Because I should, if only to save myself. There is clearly a human cost of the lockdown, as I witnessed in those fateful 15 minutes of domestic strife. And it set me thinking. Clearly, I am not as impervious and invulnerable as I would have thought myself to be. I am human. And I really sucked that evening last weekend. I fought like a fiend with who is certainly the better half. Sure, I can blame it on the pandemic, my personal fears and my trepidation, my own innards and insecurities. But that would be running away.
It is a better remedy to eat humble pie and chastise myself for what I turned into for those 15 minutes. I could have become a headline.

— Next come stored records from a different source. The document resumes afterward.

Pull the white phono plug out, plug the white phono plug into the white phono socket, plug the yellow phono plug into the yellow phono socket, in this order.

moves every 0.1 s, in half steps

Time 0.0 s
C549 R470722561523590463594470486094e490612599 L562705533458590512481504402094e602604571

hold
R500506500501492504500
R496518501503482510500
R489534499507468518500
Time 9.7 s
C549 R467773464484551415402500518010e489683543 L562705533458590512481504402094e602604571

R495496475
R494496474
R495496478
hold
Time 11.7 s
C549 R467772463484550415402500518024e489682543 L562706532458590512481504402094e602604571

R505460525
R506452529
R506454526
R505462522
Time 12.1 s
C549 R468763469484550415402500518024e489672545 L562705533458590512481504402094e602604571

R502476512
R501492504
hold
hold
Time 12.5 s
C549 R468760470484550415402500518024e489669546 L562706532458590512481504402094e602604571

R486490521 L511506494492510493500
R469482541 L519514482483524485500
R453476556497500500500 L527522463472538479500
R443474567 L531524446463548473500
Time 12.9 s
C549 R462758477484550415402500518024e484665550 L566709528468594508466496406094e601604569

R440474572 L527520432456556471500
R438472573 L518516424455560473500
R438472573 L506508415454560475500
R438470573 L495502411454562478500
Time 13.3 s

We may feel invincible and correct and all that is appropriate and nice. It would be smarter and better, though, to suck it in and accept the basic truth of existence. We are human, we are fallible and we need to temper it down. Sure, we will most likely survive COVID-19 and live through and beyond it. What we really have to fight off and survive is ourselves, our very own dark and indelible, intrinsic truth. We have to live and love despite being us. Me.
This, then, is an apology and an ode to a woman who has taken care of me for 15 years, loved me unconditionally and pampered me. This is for Anjali. And this is also for all the lovely, wonderful and large-hearted women who make us men who we are. Despite who we can become sometimes.